Submitted by EKA on
Burjuvazinin çeşitli kesimlerini "sosyalizm", "demokrasi", "anti-faşizm", "ulusal bağımsızlık", "birleşik cephe" veya "kötünün iyisi" adına "şartlı" veya "eleştirel" olarak bile olsa destekleyen; politikalarını burjuvazinin seçim oyununa, sendikaların işçi sınıfı karşıtı faaliyetlerine veya öz-yönetim yanılgısına dayandıran bütün partiler ve örgütler sermayenin ajanlarıdır. Bu, özellikle sosyalist ve komünist etikete sahip partiler için geçerlidir.
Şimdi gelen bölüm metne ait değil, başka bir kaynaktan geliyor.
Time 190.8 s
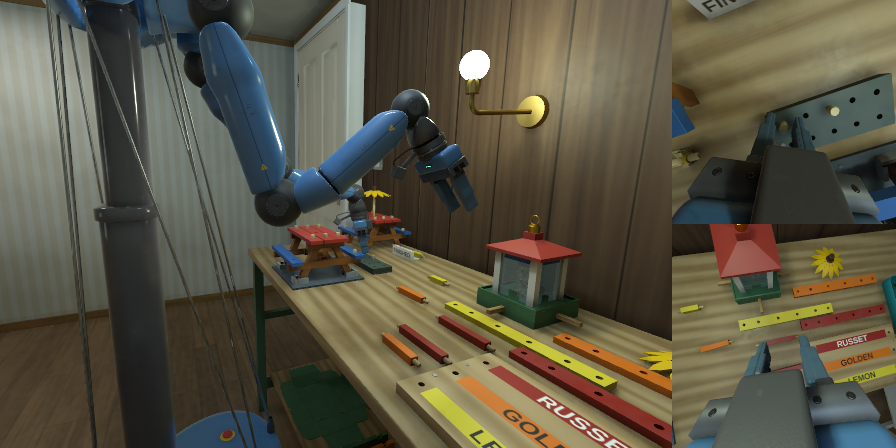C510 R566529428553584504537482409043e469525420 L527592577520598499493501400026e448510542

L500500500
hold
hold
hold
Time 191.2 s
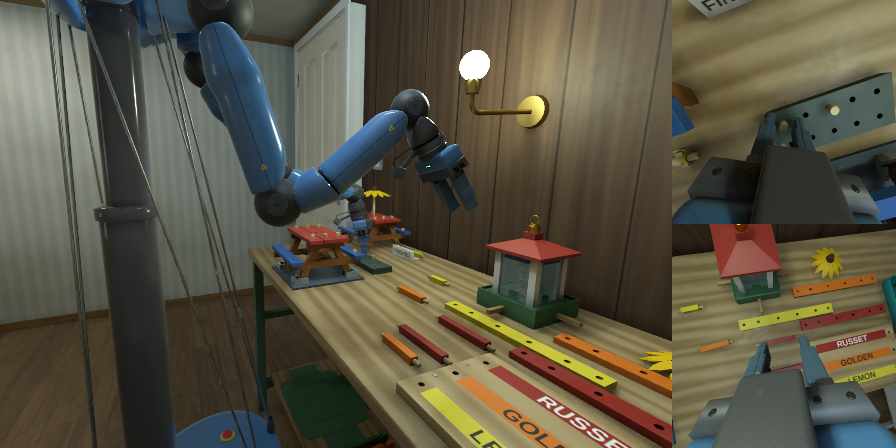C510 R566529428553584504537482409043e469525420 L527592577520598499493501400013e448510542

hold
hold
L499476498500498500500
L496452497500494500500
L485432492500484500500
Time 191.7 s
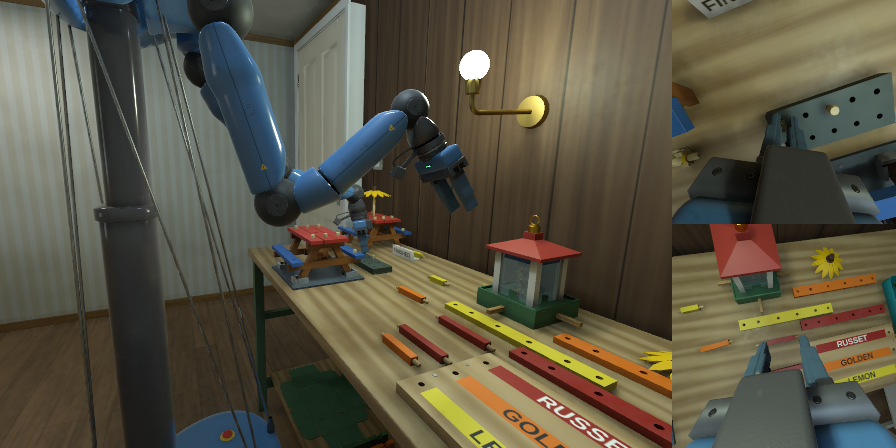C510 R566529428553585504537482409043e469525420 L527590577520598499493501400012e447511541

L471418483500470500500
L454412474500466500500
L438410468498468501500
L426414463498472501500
Bir zamanlar dünya proleteryasının gerçek öncüleri olan bu partiler, bir yozlaşma sürecinin sonucunda kapitalist saflara katıldılar. Parçası oldukları Enternasyonal'lerin bu şekildeki ölümlerinin (yapıları resmi olarak korunmuş olsa da) ardından, kendileri de hızla ülkelerindeki burjuva devlet mekanizmasının (çoğu zaman önemli) dişlileri, ulusal sermayenin sadık idarecileri haline geldiler.
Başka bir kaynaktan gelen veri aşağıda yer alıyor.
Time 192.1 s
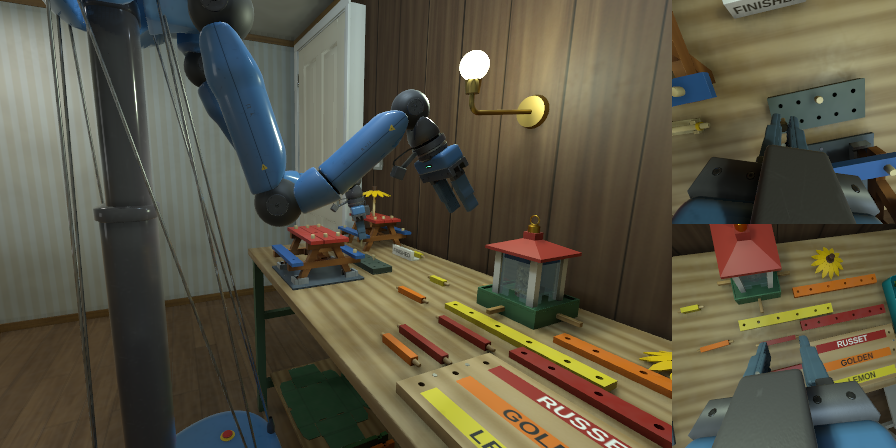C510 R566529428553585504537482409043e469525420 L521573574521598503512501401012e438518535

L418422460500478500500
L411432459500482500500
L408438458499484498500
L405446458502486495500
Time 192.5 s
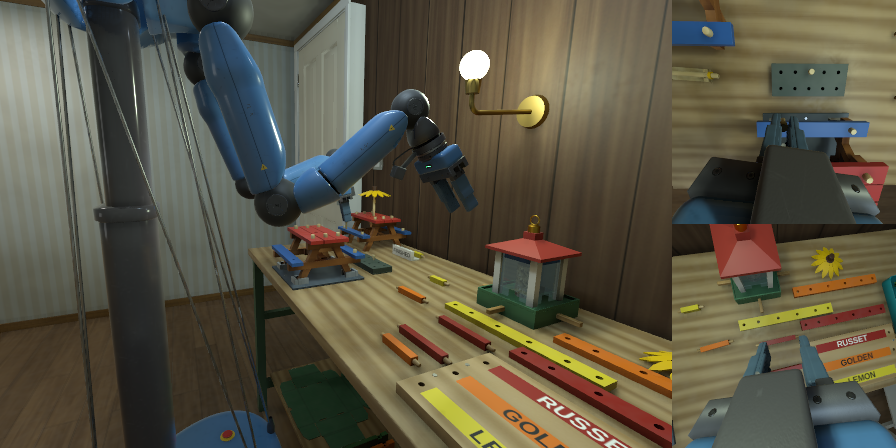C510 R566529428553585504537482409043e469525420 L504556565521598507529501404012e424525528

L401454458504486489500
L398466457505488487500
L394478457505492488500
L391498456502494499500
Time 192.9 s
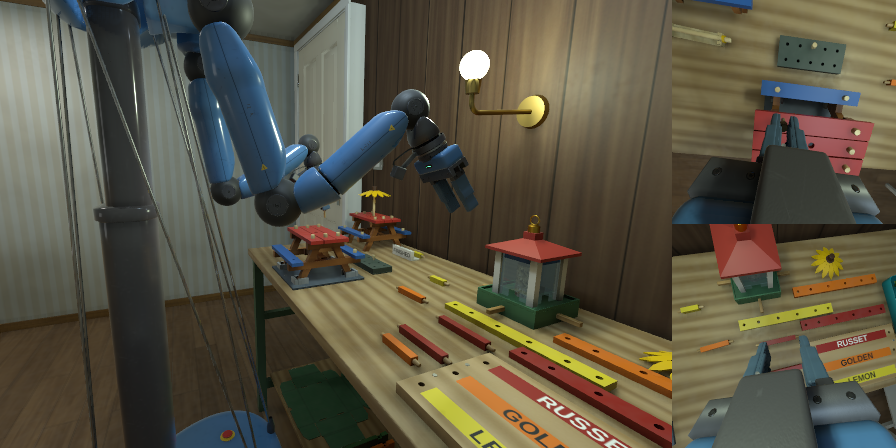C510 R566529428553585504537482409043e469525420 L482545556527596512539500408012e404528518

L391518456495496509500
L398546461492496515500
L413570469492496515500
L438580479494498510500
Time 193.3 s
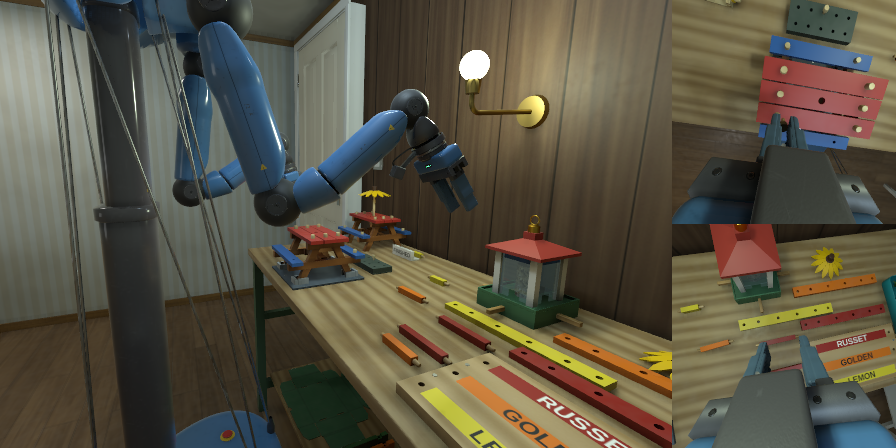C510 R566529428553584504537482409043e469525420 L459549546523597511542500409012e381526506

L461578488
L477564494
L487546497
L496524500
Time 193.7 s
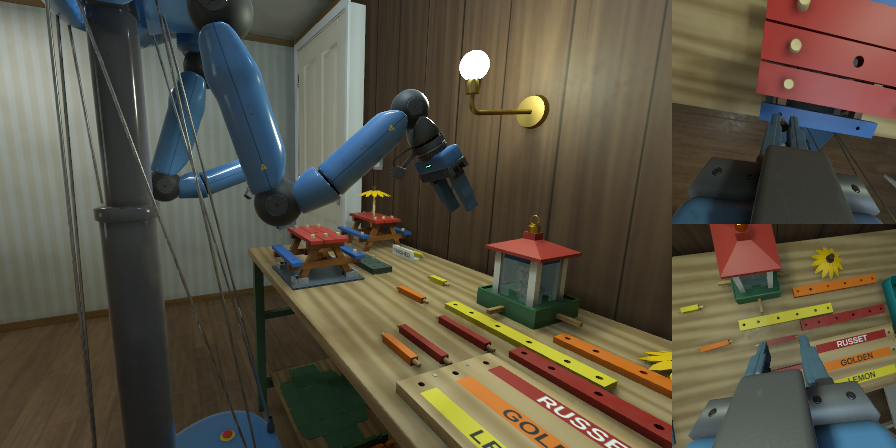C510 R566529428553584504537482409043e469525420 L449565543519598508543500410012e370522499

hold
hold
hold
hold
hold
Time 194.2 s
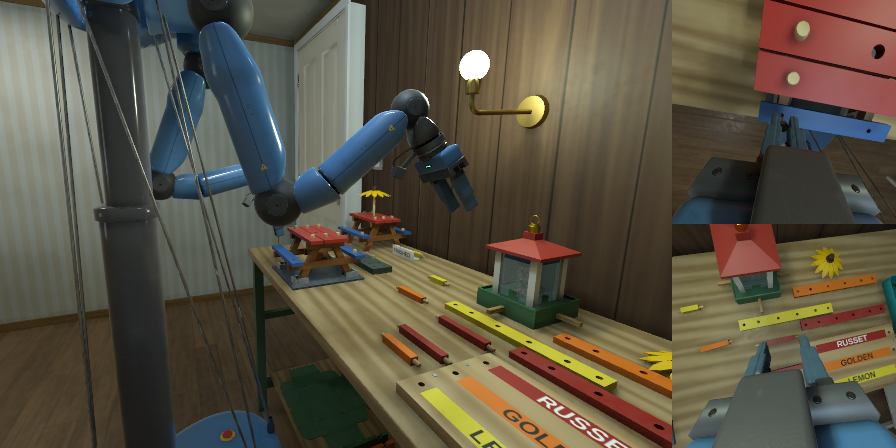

Daha önceki yıllarda oportünizm ve reformizm kangrenine boyun eğmiş olmaları Birinci Dünya Savaşı öncesinde burjuvazinin tarafına geçmelerine neden olan sosyal şovenist sağ kanat liderliği altındaki pek çok sosyalist parti bu durumun bir örneğiydi. "Ulusal savunma" pozisyonu alarak İkinci Enternasyonal'in ölümünü belirleyen bu partiler savaş sonrasında devrimci dalgaya karşı çıkarak, 1918 Almanya örneğinde olduğu gibi proleteryanın cellatları olacak kadar ileri gittiler. Bu partilerin kendi burjuva devletleriyle kaynaşması Birinci Dünya Savaşı'nın patlak vermesinden sonra farklı zamanlarda gerçekleşti; fakat bu süreç 1920'lerin başlarında son proleter akımlar sosyalist partilerin saflarından atılıp Komünist Enternasyonal'e katılınca sona erdi.
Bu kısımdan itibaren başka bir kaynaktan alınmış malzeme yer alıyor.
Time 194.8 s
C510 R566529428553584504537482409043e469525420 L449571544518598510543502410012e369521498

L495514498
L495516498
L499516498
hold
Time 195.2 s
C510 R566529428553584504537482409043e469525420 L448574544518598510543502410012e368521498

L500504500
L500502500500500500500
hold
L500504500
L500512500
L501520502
Aynı şekilde Komünist Partiler de benzer bir oportünist yozlaşmanın ardından kapitalist saflara katıldılar. Bu süreç 1920'lerin başından, Komünist Enternasyonal'in (1928'de "Tek Ülkede Sosyalizm" teorisi kabul edildiği zaman gerçekleşen) ölümüne dek sürdü. Bu partilerin kapitalist devletle tamamen kaynaşmaları, 1930'ların başında kendi burjuvazilerinin silahlanmasına destek verip "halk cephelerine"katılmalarıyla gerçekleşti. Sol fraksiyonların sert mücadelesi komünist partileri yozlaşmaktan alıkoyamamıştı. İkinci Dünya Savaşı sırasında "Direniş" hareketlerinde ve savaşın ardından "ulusal yeniden yapılanma" dönemlerinde aldıkları roller, onların ulusal sermayenin sadık ajanları ve karşı-devrimin en saf imgesi olduklarını doğruladı.
Bütün sözde "devrimci" akımlar, örneğin burjuvazinin tarafına geçmiş partilerin değişik bir biçimi olan Maoizm, komünist partilerin ihanetine proleter bir tepki verdikten sonra benzer bir yozlaşma sürecine giren Troçkizm ve "anti-faşist ittifak" gibi sosyalist ve komünist partilerin savunduğu kimi yaklaşımları yineleyen geleneksel anarşizm aynı saflardadır: Sermayenin safları. Etkilerinin daha az veya söylevlerinin daha radikal olması, programlarının burjuva temellerini değiştirmez, tam aksine onları bu partilerin işe yarar çığırtkanları yapar.